Essi Kausalainen, “Transverberate” (2015) (click to enlarge)
The strength of the exhibition lies in how artists attempt to understand plants’ reactions to us, rather than our own reaction to them. French’s “phytovision“ (2015) digitally alters the horror films “Invasion of the Body Snatchers” and “Day of the Triffids” with hazy blobs of blue and red to mimic how a plant might “see” each of the films. Essi Kausalainen’s series of three short films “Transverberate” (2015) invited three middle school girls to act as collaborators in odd performances on a nearly empty stage using dirt and palm leaves as props. The girls do not act as dispassionate volunteers, but as active performers, one slowly spinning as she purposely drops dirt around her, another waving the palm leaves gently, but earnestly, as she dances to an unheard beat. Observing the girls as they attempt to mimic plants’ slow movements makes one wonder how a plant might move if sped up to match the fast pace of humans, its slow and purposeful logic expedited but probably still incomprehensible.

Linda Tegg, “Terrain (Prairie Grass)” (2015), grass, dry wall, lights, dimensions variable (click to enlarge)
This expedited movement is considered in Wilfredo Prieto’s “Walk” (2012), a plant housed in a wheelbarrow, with instructions from the artist that it must be taken on a two-mile walk before it can be installed within the gallery as “art.” Did the plant happen to bond with its human compatriots as it swiftly moved alongside them? The installation in the exhibition is like that of a caged bird, the wheelbarrow sadly stationed just beyond the glass separating the gallery from its grass-filled courtyard out back.

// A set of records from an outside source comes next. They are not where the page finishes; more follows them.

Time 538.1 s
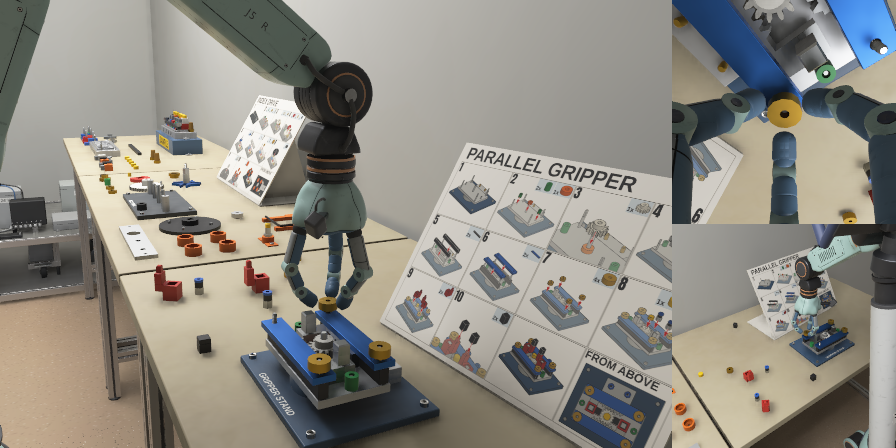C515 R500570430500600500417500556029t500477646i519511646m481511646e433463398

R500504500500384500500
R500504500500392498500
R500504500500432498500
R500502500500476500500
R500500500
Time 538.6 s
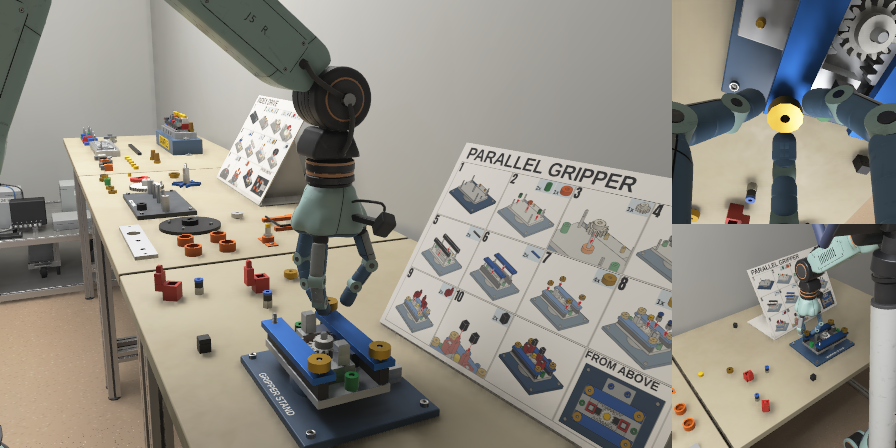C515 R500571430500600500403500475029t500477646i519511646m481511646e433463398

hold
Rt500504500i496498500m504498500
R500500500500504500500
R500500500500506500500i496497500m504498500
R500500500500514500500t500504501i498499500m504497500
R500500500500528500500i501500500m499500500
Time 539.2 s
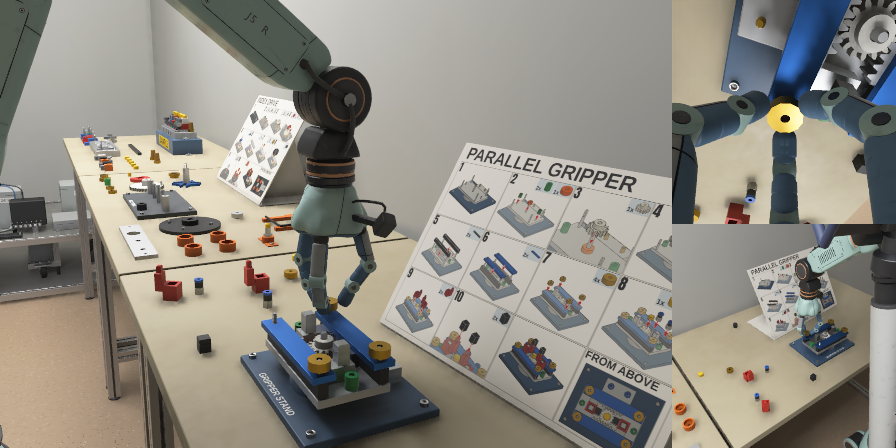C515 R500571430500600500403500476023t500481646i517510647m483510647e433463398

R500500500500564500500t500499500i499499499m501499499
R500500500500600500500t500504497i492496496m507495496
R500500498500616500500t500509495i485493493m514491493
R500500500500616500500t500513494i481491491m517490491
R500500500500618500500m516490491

Although pieces like Linda Tegg’s large, brightly-lit grass installation “Terrain (Prairie Grass)” (2015), and Sri Chowdhury’s set-like arrangement of plants and light gels “Affected Painting” (2015) are visually intriguing, each lacks the communicative aspect of other pieces, resisting the exploration of how one might interact with the plant beyond its properties of shape, color, and height. I first dismissed Steve Ruiz’s “Money Tree” (2014) — a comic-like watercolor depicting the eponymous plant — however, after revisiting the piece’s text “Give me money!” I realized how it perfectly articulates the relationship we have when plants enter the home, demanding fulfillment from their objecthood and placing them in arrangements that highlight the patterns in our IKEA furniture.

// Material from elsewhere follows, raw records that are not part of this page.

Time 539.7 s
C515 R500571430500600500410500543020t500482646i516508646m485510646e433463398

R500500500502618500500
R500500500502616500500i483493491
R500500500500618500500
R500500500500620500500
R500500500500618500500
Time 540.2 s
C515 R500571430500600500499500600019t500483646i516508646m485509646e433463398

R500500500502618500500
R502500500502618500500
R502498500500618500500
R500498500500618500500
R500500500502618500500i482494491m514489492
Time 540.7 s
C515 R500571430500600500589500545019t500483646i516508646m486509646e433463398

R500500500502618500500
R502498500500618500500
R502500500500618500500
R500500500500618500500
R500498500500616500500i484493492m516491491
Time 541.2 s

The exhibition’s insistence on the slow movement of plants is most blatantly represented in Andrew Yang’s “New Economies of Anachronistic Fruit” (2015), an installation that explains the existence of the Kentucky Coffeetree, a plant that produced fruit for the consumption of mammoths and giant sloths, which both disappeared over 13,000 years ago. Clocked for extinction due to earth’s lack of animals equipped to spread its seed, the tree, Yang suggests, should now cater to humans. His suggestion is humorously backed by a gumball machine filled with the tree’s seeds — a way for the gallery’s audience to help the tree to keep up with its slow-moving evolution. Like Yang’s installation, Imperceptibly and Slowly Opening gives each of the plants featured within the exhibition an individual spotlight, allowing the audience a chance to explore their own phytocentric perspective with plants that have been temporarily moved out from the background.

Wilfredo Prieto, “Walk” (2012), wheelbarrow and plant, dimensions variable (private collection, Madrid)
Imperceptibly and Slowly Opening continues at Sector 2337 (2337 N Milwaukee Ave, Chicago) through November 21.